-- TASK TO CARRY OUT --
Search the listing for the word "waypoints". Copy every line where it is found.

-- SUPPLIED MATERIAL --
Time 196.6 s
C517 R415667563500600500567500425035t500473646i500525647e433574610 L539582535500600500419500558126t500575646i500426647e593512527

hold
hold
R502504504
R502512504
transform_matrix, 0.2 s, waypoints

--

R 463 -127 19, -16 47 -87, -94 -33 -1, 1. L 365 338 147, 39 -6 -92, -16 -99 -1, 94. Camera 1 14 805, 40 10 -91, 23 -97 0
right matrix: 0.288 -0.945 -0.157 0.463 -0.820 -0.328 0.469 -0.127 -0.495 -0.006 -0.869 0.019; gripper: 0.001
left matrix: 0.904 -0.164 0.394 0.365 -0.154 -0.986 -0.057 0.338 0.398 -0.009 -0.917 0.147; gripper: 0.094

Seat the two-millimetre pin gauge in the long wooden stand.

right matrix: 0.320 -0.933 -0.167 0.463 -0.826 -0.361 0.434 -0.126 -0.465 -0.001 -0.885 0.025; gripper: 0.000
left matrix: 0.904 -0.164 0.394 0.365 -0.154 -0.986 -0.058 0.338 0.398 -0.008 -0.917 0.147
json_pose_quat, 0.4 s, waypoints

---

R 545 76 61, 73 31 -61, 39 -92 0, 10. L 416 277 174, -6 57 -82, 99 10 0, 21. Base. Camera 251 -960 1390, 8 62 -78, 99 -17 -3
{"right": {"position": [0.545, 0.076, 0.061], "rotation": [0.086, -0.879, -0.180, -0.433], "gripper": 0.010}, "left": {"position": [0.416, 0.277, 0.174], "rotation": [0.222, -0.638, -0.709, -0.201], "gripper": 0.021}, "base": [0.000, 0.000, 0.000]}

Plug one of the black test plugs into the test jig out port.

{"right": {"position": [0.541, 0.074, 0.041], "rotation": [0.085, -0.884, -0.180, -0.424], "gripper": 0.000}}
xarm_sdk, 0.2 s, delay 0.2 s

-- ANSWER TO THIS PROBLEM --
transform_matrix, 0.2 s, waypoints
json_pose_quat, 0.4 s, waypoints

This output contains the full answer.